In summary, the present dataset provides pretreatment MRI scans and multiple follow-up time points, along with corresponding tumor segmentations and radiomic features for each patient. The dataset enables the investigation of disease progression, treatment response, and temporal changes in tumor subregions (necrotic core, enhancing tumor, edema). Researchers can also study the evolution of imaging biomarkers and radiomic signatures over time, therefore, making the present dataset a valuable resource for longitudinal analyses and predictive modeling in brain metastasis research.

Technical Validation

The study included only patients with a confirmed BM, with primary tumors pathologically and clinically confirmed by a radiation oncologist (M.T.) prior to inclusion. Data curation and evaluation of inclusion criteria were conducted by an MRI analysis professional (D.F.). The final dataset comprised only patients with high-quality T1W, T2W, T1-Contrast and FLAIR images, free from significant motion artifacts.

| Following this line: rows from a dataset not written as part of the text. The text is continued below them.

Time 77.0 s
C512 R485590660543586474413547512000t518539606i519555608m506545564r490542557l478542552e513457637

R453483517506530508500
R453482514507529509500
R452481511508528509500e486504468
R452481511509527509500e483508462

Lastly, all automatic and semi-automatic segmentations performed in this study were manually corrected by an expert neuroradiologist (L.S.) after being carried out by medical image analysis experts (D.F., C.P.P).

Usage Notes

To process the medical images and segmentations provided in this work, it is strongly advised to use a medical imaging software that supports either the DICOM or NIfTI format that ensures consistent handling of the images’ physical space and orientation. We confirmed that all NIfTI files, including segmentations and images, were successfully loaded using FSLeyes (version 1.12.6), ITK-SNAP 4.2.2 and 3D Slicer (version 5.8.1) software, and DICOM files were successfully loaded using Horos (version 4.01) and 3D Slicer (version 5.8.1) software.